Executive Chefs make more than Executive Sous Chefs, and the salary will also vary depending on your level of experience in this field.
Question: What does an Executive Sous Chef do?
Answer: Executive Sous Chefs watch the Head Chef and run their restaurant kitchen when the Head Chef isn’t around. Their duties might include planning and executing a restaurant’s menu, which includes selecting the food to purchase from suppliers and preparing it, helping with menu planning, and ensuring the health and safety standards are met.
They may also be required to order supplies like groceries or equipment, and train other employees on kitchen techniques and skills. The Executive Sous Chef reports directly to the Executive Chef.
Question: What is the Difference Between an Executive Chef and an Executive Sous Chef?
Answer: An Executive Chef is the head of their kitchen, which means they have more responsibility than Executive Sous Chefs. Executive Chefs are in charge of managing staff and filing paperwork; Executive Sous Chefs deal with day-to-day tasks like restocking items in the pantry and monitoring health standards.
Question: How Much Can an Executive Chef Make?
Answer: On average, you can expect to make around $52,000 as Executive Sous Chef. However, this can vary depending on your level of experience.
Question: How do You Become an Executive Sous Chef?

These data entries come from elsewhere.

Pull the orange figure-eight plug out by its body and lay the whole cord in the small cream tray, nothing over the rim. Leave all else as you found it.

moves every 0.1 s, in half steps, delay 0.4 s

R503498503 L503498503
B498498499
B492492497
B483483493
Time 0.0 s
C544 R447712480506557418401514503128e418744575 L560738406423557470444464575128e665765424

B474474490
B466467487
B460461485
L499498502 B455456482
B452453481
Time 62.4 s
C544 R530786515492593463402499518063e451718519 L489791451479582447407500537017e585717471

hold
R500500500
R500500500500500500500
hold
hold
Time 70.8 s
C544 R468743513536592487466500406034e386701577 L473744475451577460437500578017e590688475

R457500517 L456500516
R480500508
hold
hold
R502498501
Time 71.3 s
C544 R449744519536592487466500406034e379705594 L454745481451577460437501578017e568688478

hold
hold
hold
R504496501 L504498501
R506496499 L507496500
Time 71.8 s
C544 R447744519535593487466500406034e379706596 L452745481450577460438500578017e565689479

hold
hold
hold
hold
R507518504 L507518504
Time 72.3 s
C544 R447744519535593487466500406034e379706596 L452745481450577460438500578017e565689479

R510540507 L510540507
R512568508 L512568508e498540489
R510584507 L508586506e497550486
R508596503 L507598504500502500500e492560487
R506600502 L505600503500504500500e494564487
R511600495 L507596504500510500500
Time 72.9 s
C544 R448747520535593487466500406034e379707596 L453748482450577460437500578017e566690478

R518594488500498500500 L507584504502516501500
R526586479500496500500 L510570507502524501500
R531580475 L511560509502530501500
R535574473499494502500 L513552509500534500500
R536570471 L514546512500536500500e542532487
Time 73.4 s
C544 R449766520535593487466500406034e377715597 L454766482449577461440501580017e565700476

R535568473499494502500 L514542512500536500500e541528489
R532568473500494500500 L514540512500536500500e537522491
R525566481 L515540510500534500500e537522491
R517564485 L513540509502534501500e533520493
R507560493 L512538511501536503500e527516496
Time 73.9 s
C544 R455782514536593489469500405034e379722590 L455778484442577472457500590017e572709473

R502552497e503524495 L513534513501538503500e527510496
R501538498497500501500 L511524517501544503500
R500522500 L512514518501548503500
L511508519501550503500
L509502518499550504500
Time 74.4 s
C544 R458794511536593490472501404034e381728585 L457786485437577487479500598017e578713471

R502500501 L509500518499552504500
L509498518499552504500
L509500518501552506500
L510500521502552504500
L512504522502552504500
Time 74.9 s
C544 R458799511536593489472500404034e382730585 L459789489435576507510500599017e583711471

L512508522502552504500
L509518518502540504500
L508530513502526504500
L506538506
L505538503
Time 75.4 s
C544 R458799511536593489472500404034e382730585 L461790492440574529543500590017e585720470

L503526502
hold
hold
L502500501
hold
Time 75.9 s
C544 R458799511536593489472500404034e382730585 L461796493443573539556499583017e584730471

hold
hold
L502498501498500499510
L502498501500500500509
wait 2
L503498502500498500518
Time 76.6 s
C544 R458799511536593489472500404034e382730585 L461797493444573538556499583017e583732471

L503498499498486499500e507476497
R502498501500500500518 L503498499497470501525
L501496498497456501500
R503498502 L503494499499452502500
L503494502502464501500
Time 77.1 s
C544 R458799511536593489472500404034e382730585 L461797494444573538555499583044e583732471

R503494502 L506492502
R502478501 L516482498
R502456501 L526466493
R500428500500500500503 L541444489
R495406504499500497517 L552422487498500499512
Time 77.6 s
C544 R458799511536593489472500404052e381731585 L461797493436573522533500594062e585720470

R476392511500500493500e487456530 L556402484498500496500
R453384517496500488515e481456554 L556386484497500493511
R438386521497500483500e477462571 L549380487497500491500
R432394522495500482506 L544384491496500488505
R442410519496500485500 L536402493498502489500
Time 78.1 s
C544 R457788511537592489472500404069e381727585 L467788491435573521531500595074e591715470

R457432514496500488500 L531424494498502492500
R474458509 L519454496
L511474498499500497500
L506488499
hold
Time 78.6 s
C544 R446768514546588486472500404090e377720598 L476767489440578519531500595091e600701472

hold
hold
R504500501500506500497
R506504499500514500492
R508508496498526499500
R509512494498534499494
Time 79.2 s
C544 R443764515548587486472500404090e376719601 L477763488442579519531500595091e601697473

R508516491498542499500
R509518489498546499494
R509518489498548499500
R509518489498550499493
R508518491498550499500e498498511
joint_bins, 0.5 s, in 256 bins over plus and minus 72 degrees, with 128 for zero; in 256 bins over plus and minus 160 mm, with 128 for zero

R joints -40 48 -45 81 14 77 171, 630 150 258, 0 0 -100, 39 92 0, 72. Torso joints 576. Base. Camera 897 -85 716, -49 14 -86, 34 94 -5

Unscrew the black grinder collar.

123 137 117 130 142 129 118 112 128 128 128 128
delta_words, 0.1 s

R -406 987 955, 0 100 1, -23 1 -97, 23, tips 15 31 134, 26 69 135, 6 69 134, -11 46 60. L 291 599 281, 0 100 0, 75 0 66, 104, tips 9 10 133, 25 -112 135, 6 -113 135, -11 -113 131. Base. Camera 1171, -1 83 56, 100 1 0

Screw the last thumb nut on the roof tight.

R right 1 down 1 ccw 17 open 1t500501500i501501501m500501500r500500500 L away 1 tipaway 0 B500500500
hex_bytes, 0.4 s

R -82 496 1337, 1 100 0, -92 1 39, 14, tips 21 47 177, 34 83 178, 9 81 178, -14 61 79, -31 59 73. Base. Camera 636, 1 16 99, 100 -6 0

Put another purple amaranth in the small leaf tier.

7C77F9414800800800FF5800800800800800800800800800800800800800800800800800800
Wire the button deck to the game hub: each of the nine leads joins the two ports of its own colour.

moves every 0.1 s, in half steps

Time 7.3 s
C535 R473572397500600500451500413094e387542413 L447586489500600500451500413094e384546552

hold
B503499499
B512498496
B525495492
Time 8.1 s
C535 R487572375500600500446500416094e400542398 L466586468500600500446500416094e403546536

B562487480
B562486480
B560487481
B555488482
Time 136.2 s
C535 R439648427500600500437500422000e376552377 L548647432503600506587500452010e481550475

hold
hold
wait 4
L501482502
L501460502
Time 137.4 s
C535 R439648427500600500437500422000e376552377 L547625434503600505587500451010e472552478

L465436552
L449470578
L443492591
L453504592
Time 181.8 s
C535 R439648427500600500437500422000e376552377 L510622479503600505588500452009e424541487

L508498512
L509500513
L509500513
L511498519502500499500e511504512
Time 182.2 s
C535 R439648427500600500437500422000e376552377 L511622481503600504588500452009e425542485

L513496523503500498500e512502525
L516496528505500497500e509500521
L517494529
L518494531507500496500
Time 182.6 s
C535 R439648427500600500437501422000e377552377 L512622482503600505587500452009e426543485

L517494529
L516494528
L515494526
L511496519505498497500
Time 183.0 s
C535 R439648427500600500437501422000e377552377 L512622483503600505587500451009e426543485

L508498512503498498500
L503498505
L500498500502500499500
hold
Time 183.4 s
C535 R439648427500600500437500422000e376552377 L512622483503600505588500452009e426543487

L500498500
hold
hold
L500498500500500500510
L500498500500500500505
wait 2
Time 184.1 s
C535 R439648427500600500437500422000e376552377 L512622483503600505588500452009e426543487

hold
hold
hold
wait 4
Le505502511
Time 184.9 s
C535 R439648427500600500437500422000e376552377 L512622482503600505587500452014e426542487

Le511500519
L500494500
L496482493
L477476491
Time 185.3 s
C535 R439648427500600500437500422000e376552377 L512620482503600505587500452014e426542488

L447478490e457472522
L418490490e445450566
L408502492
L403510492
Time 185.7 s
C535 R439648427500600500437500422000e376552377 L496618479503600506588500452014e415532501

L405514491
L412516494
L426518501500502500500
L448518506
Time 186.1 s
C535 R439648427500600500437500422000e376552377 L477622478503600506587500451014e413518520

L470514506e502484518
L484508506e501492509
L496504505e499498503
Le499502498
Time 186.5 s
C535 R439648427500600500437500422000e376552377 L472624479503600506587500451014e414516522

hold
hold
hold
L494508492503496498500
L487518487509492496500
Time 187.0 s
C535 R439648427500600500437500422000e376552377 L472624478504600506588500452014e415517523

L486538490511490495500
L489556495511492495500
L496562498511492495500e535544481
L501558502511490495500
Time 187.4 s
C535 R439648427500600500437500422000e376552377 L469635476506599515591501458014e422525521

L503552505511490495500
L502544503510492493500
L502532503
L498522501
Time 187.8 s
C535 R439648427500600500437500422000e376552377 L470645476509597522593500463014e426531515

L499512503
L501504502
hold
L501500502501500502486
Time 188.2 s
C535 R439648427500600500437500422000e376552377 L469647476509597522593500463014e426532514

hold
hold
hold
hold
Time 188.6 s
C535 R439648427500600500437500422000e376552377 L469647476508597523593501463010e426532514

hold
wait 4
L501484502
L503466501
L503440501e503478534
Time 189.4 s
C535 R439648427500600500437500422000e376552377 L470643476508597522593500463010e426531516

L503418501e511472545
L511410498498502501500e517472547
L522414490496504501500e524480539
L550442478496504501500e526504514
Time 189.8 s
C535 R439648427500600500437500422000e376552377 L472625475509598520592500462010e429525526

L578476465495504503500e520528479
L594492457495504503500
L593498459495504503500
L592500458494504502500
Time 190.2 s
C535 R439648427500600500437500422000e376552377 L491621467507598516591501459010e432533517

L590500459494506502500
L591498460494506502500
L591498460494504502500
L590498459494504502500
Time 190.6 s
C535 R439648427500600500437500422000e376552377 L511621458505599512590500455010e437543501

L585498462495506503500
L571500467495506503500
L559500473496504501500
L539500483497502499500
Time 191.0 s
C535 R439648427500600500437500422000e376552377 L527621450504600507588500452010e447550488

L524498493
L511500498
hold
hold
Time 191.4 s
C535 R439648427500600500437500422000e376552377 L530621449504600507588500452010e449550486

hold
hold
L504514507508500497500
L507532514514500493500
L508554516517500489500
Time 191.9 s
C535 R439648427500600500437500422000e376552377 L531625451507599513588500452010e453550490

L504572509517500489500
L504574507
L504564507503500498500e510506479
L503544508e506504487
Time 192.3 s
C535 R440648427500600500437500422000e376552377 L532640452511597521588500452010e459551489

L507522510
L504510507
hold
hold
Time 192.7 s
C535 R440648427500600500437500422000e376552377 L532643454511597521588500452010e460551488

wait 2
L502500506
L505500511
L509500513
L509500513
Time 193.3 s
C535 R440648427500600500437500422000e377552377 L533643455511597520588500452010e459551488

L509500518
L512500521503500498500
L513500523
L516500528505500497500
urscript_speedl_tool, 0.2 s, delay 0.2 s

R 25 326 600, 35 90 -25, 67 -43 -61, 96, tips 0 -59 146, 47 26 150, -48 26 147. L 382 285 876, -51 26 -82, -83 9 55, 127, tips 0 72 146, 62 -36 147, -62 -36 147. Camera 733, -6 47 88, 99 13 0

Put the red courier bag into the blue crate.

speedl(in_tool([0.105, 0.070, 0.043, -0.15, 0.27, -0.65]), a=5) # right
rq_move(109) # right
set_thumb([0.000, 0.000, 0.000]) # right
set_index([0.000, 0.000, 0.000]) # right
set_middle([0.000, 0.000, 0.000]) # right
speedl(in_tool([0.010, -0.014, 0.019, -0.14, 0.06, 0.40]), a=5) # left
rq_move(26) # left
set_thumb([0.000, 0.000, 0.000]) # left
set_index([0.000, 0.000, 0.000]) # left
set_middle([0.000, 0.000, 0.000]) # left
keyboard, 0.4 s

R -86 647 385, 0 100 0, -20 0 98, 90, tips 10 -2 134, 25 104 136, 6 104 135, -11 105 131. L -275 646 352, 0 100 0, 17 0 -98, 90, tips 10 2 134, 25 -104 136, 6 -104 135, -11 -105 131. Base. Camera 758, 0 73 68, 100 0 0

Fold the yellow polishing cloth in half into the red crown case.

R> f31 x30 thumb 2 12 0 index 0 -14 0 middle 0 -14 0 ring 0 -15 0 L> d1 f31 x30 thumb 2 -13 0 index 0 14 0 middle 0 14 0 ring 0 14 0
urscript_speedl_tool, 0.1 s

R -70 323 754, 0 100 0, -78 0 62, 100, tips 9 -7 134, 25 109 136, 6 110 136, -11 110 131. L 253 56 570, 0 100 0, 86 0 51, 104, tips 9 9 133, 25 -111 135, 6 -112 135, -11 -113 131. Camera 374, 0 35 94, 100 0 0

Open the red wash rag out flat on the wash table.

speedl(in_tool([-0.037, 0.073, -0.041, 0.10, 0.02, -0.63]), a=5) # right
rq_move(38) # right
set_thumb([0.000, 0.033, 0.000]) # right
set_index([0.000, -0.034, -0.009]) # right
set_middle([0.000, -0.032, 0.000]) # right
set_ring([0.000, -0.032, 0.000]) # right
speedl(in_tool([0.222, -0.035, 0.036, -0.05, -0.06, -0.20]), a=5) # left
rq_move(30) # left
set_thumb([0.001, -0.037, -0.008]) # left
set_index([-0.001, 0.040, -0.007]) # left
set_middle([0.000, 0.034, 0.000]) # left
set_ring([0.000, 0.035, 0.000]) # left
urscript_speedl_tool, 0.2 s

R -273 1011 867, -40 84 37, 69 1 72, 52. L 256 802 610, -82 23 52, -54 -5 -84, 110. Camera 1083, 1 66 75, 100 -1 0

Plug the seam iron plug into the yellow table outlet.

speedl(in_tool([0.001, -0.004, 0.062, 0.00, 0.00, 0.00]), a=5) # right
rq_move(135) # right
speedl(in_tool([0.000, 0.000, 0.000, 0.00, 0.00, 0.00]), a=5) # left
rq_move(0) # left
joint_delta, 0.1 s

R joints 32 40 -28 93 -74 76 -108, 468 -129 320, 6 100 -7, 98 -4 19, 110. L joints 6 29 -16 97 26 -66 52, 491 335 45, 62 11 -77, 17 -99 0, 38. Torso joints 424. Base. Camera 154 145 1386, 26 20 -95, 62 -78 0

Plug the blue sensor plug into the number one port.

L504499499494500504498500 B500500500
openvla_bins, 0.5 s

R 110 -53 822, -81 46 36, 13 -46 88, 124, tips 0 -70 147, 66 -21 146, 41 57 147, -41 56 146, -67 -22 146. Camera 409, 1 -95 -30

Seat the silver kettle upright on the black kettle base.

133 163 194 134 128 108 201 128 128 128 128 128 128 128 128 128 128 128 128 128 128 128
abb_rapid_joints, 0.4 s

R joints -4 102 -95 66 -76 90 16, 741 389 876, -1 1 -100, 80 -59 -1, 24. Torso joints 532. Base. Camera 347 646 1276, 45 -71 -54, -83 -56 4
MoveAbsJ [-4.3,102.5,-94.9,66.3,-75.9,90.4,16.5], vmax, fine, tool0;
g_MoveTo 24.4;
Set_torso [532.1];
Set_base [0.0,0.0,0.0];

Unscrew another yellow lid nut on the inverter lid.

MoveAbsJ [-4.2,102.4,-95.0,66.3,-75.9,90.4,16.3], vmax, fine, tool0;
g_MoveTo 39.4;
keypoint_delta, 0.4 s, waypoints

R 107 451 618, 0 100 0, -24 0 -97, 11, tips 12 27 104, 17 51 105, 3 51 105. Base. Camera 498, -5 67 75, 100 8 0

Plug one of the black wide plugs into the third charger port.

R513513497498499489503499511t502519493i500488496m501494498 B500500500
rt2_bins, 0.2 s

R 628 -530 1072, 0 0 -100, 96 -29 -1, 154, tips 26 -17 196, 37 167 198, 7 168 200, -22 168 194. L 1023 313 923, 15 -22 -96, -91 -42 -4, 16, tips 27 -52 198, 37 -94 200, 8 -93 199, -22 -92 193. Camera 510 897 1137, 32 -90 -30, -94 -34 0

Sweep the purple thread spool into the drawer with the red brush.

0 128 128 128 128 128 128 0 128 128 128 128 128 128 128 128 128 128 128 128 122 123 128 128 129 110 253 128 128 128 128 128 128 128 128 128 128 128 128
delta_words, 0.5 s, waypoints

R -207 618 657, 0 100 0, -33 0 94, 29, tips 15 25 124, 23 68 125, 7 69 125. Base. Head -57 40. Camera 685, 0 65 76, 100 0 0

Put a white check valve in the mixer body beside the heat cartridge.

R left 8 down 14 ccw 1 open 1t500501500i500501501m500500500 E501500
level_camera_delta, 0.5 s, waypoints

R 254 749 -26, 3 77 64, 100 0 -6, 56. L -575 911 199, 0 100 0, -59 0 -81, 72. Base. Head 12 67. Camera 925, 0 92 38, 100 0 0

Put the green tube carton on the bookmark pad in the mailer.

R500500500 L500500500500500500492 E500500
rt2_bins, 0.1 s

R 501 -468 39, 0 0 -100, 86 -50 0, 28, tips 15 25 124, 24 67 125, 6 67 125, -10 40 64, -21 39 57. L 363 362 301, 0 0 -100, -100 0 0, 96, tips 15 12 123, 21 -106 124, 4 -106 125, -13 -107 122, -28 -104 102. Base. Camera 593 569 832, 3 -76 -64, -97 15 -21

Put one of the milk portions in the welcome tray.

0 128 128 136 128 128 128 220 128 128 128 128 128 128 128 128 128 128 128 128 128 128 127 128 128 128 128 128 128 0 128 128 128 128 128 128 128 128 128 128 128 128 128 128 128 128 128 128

Answer: Executive Sous Chefs usually reach their position by either an extensive course in culinary education or on the job training and hands-on experience. They may also start off in a lower role and work their way up.
Executive Chefs may also help Executive Sous Chefs with any new skills they need to learn in order to do their job properly. Plus, if the Head Chef has a hard time finding qualified workers, a Commis Chef who already has experience skills may get promoted into this position.
Question: What Comes After a Sous Chef?
Answer: Once Executive Sous Chefs achieve a certain level of experience, they may be eligible to become Executive Chefs. This is usually given on the job as well and Executive Chefs can train Executive Sous Chefs in how to do their position properly.
In conclusion, being an Executive Sous Chef is both a challenging, but an incredibly rewarding position in a commercial kitchen. This role will have many responsibilities, and you’ll have to both set an example and work to very high standards. As an Executive Sous Chef, you can expect to make around $52k per year, and it’s the perfect stepping stone to work your way up to becoming an Executive Chef or to own your own restaurant.
The Executive Sous Chef is a highly skilled role; it’s a person who oversees the kitchen staff and typically has an extensive background in the catering arts. As you can see, there are many different ways to be successful as an Executive Sous Chef (though it’s not for everyone). If this job sounds appealing or interesting to you, we encourage you to reach for it. In time, this role could make you an incredibly successful culinary professional.